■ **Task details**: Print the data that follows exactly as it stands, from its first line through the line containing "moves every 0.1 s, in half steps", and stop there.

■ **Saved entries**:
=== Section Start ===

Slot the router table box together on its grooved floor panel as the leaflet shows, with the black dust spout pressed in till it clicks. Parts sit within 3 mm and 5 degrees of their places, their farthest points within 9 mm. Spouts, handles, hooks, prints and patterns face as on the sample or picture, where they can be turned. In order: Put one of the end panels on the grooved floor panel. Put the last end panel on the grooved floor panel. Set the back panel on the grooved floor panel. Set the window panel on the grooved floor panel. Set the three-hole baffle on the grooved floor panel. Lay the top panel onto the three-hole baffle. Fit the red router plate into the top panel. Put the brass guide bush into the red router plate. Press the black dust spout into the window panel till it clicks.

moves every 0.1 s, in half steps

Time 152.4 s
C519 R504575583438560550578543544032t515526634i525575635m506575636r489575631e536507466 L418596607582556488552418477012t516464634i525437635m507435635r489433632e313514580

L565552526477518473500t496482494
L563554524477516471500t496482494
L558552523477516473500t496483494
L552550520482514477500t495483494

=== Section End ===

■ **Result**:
Slot the router table box together on its grooved floor panel as the leaflet shows, with the black dust spout pressed in till it clicks. Parts sit within 3 mm and 5 degrees of their places, their farthest points within 9 mm. Spouts, handles, hooks, prints and patterns face as on the sample or picture, where they can be turned. In order: Put one of the end panels on the grooved floor panel. Put the last end panel on the grooved floor panel. Set the back panel on the grooved floor panel. Set the window panel on the grooved floor panel. Set the three-hole baffle on the grooved floor panel. Lay the top panel onto the three-hole baffle. Fit the red router plate into the top panel. Put the brass guide bush into the red router plate. Press the black dust spout into the window panel till it clicks.

moves every 0.1 s, in half steps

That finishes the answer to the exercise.